Large Language Model-Based Interpretable Machine Learning Control in Building Energy Systems

Abstract: The potential of Machine Learning Control (MLC) in HVAC systems is hindered by its opaque nature and inference mechanisms, which is challenging for users and modelers to fully comprehend, ultimately leading to a lack of trust in MLC-based decision-making. To address this challenge, this paper investigates and explores Interpretable Machine Learning (IML), a branch of Machine Learning (ML) that enhances transparency and understanding of models and their inferences, to improve the credibility of MLC and its industrial application in HVAC systems. Specifically, we developed an innovative framework that combines the principles of Shapley values and the in-context learning feature of LLMs. While the Shapley values are instrumental in dissecting the contributions of various features in ML models, LLM provides an in-depth understanding of the non-data-driven or rule-based elements in MLC; combining them, LLM further packages these insights into a coherent, human-understandable narrative. The paper presents a case study to demonstrate the feasibility of the developed IML framework for model predictive control-based precooling under demand response events in a virtual testbed. The results indicate that the developed framework generates and explains the control signals in accordance with the rule-based rationale.

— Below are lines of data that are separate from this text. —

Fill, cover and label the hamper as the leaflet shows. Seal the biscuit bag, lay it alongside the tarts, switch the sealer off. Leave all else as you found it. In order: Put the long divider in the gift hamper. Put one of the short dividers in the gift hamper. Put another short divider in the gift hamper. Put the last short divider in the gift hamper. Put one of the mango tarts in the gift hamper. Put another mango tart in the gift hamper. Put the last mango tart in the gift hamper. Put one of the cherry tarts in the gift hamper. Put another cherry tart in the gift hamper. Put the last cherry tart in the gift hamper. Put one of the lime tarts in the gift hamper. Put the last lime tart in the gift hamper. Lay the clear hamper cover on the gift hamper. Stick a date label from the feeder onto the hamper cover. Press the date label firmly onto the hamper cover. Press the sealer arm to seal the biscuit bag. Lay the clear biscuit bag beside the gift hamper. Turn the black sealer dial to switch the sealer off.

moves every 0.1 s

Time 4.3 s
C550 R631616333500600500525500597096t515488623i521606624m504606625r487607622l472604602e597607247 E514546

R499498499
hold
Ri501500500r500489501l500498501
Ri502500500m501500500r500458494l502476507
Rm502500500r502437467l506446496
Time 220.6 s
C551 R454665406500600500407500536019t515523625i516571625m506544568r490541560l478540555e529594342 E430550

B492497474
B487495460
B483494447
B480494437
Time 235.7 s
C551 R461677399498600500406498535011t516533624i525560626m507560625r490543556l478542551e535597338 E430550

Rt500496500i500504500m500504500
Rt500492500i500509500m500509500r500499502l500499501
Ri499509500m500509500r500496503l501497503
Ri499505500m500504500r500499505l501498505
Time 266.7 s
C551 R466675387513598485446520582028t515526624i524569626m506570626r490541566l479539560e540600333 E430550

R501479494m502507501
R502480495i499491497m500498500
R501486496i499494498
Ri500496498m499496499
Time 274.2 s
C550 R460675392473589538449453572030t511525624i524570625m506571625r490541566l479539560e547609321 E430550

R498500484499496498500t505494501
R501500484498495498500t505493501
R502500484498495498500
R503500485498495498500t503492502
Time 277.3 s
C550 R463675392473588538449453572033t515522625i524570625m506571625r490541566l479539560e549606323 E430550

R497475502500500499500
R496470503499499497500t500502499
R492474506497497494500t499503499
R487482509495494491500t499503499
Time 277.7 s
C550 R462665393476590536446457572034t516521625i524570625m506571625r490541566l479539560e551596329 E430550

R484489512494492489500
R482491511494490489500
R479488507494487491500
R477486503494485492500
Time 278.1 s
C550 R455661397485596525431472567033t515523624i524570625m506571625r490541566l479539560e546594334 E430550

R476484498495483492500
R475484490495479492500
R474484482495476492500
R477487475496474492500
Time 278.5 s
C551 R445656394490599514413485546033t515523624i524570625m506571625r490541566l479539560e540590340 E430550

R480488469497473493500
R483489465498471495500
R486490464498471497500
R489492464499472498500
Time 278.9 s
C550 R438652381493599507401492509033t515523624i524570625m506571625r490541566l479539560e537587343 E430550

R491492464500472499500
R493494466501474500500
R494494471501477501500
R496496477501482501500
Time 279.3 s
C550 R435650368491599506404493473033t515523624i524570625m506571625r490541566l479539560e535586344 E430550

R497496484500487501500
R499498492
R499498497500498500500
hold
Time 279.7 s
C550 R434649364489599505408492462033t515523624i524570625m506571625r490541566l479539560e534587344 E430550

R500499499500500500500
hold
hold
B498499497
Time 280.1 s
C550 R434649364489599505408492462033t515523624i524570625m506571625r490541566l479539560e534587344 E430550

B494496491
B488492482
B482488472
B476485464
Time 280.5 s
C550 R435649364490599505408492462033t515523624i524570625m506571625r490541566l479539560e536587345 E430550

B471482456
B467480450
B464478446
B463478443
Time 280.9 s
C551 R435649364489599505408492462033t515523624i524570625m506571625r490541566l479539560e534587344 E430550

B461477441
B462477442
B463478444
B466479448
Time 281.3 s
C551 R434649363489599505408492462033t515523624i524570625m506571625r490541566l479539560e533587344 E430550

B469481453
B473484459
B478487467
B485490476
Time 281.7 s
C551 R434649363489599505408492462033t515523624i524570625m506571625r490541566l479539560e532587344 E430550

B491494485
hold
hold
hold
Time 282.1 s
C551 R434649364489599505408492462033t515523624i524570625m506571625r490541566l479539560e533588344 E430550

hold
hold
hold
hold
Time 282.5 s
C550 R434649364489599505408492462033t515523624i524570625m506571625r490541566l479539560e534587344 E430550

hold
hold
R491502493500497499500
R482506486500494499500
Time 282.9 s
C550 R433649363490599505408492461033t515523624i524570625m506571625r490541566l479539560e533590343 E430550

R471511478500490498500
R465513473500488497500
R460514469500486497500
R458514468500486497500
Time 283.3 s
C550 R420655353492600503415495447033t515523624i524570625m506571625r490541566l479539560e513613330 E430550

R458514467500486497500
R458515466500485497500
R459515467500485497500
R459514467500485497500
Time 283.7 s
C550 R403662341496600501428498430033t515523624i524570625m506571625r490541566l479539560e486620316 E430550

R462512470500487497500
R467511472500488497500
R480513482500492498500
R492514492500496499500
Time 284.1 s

• The paper presents a novel framework that enhances the interpretability of machine learning control in building energy systems using SHAP values and LLMs.
• It employs a case study with a virtual testbed of a small office building to validate the approach for precooling during demand response events.
• The framework promotes increased trust and practical adoption of AI-based control systems, leading to improved energy efficiency and sustainability.

Enhancing Interpretability in Machine Learning Control for Building Energy Systems

Introduction to Interpretable Machine Learning and LLMs in Building Energy Management

The adoption of Machine Learning Control (MLC) techniques in Heating, Ventilation, and Air Conditioning (HVAC) systems represents a significant advancement in optimizing building operations, contributing to reduced energy consumption and emissions. However, the intrinsic complexity and opaqueness of MLC pose major challenges in their wider acceptance and application. Addressing these challenges, recent research led by Liang Zhang and Zhelun Chen introduces an innovative framework combining Shapley additive explanation (SHAP) values and LLMs to render MLC decisions in building energy systems more interpretable and transparent to users.

The Interpretable Machine Learning Framework

The paper presents a systematic approach that leverages the potential of SHAP values to quantify the contribution of various features in ML models and enhance their interpretability. SHAP values, rooted in cooperative game theory, offer a mathematically rigorous method for attributing prediction outcomes to individual features. Nevertheless, while SHAP values provide a significant advancement towards model interpretability, they do not fully address the gap in understanding complex control decisions in MLC, especially when such decisions are derived from the aggregation of multiple models and rules.

To bridge this gap, the researchers integrated LLMs into the interpretive process, utilizing their capacity to generate coherent narratives from structured data and explanations provided by SHAP. This integration allows for a more comprehensive understanding of MLC decisions by translating mathematical and model-specific explanations into intuitively accessible language, thus fostering trust and facilitating more informed decision-making among building operators.

Methodology and Case Study Implementation

The methodology section of the paper delineates the steps undertaken to combine SHAP values with LLMs. It starts with understanding the rule-based parts of Model Predictive Control (MPC), employing SHAP for generating interpretability results for each machine learning model involved, and culminates in utilizing LLMs to package these insights into a coherent narrative. This is followed by a case study where the proposed framework was applied to a virtual testbed featuring a small office building. The case study demonstrates the utility of the framework in providing interpretable control signals for precooling operations during demand response events.

Implications and Future Directions

This research holds significant implications for the practical application of MLC in building energy management. By enhancing the interpretability of MLC, the framework can play a crucial role in increasing the adoption and trust in AI-enhanced control systems among building operators. This, in turn, has the potential to facilitate more efficient energy use, reduce operational costs, and contribute to broader environmental sustainability goals.

Looking ahead, the paper identifies the need for further refinement of the integration between SHAP values and LLMs, particularly in automating and scaling the interpretive process to accommodate complex control scenarios. Additionally, future research could explore the application of this framework in other domains where MLC is employed, potentially extending its benefits beyond building energy systems.

Conclusion

In summary, the paper by Zhang and Chen introduces a pioneering approach to making machine learning control in building energy systems more interpretable and accessible. Through the innovative combination of SHAP values and LLMs, the proposed framework marks a significant step forward in bridging the trust gap between machine learning practitioners and building operators. As the field progresses, the continued development and application of such frameworks will be integral to harnessing the full potential of AI and ML in enhancing building energy efficiency and sustainability.